Christopher v. State

146 Ga. App. 386 | Ga. Ct. App. | 1978

McMurray, Judge.

Defendant was indicted for the offense of murder, convicted of voluntary manslaughter, and sentenced to serve a term of 10 years. Defendant appeals. Held:

1. When the police were called to the home of the deceased by the defendant she admitted to the officer that she had shot her husband, contending that she did so because of undue harrassment. However, during the trial when she testified as a witness her testimony was that he attempted to force her to perform an unnatural sex act upon him which she refused to do and thereafter she obtained a shotgun; contending that she did not intend to use the gun on him, that she did not check it to see if it was loaded, nor did she know whether it was cocked; that he then attempted to assault her the second time, she did not *387remember pulling the trigger, but it "just went off.” The stepson of the victim and the son of the defendant testified that he heard arguing, and noises during the night, then a shot. The coroner was called as a witness who testified he was a doctor of internal medicine and the coroner of Chatham County. His qualifications as an expert (a physician) were then stipulated. He then testified: He had occasion to see the body of the deceased at a hospital morgue; made a preliminary inspection of the body; his inspection revealed a gaping wound over the lower end of the breastbone, rather jagged and sizable "between the size of a quarter and a fifty cent piece,” and "it appeared to be that of a shotgun blast.” A probing of the wound revealed that there was shotgun wadding within the wound, which was removed, and an autopsy was performed on the body. He then read a letter as to his findings which were that, "[t]he cause of death was massive laceration of the heart due to gunshot wound, shotgun wound.” He then testified the cause of death was "[pjenetration of the heart by a shotgun blast.” However, on cross examination he testified that he did not examine the heart but that his opinion was based on the direction of the shotgun blast, "and my knowledge of where the heart was.” Further, on cross examination, he admitted that he did not stay for the autopsy. At no time did the coroner testify as to the statements and conclusions made by a pathologist, nor did the court, as alleged, allow him to read into the record the conclusions of the pathologist. The record does not disclose this, although the witness did read into the record a certificate which reflected "his findings.” There is no merit in the first complaint.

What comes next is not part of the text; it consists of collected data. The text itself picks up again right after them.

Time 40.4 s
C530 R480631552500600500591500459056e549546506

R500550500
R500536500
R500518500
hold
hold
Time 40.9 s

2. The defendant freely and voluntarily admitted that she had shot her husband. There was other evidence and testimony that her husband died of a shotgun wound. She admitted she shot him with a shotgun, albeit her contentions were that it was accidental and/or to defend herself from an unnatural sexual act. Consequently, the motion to dismiss at the close of the state’s evidence "for failure to prove a prima facie case of corpus delicti” is not well taken. There is no merit in this complaint.

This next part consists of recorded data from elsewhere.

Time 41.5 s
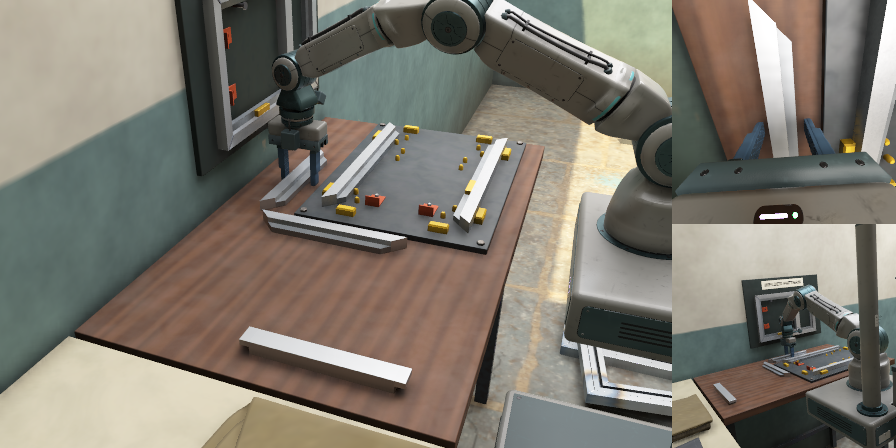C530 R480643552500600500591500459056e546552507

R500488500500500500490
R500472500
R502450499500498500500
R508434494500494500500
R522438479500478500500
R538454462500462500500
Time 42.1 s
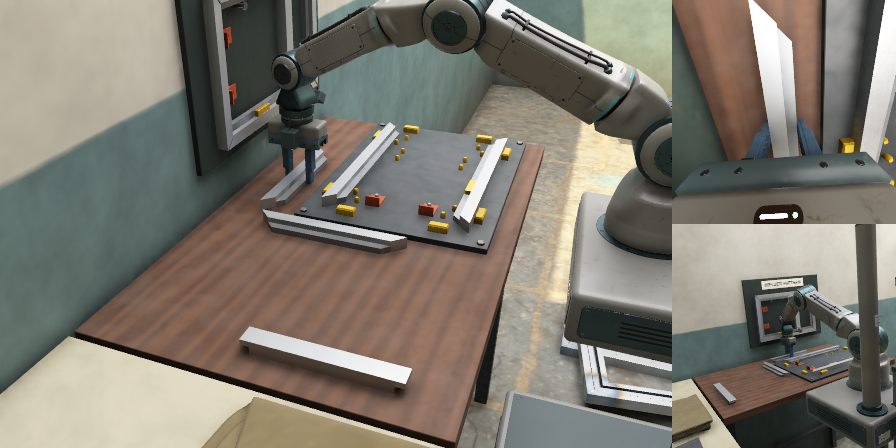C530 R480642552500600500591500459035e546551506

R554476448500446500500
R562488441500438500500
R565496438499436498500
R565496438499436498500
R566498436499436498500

3. Based upon the defendant’s own testimony as to the circumstances surrounding the shooting which *388resulted in the death of the deceased the court did not err in charging the jury on voluntary manslaughter. There is no merit in the conclusion that the court erred in charging the jury on voluntary manslaughter inasmuch as there was some evidence from which the jury might determine and did determine that the defendant was guilty of voluntary manslaughter rather than murder. See Gainey v. State, 132 Ga. App. 870 (1) (209 SE2d 687) and cits.

Argued May 4, 1978 Decided June 22, 1978. Elmer Young, Adam P. Cerbone, for appellant. Andrew J. Ryan, III, District Attorney, Joseph D. Newman, Assistant District Attorney, for appellee.

Judgment affirmed.

Quillian, P. J., and Webb, J., concur.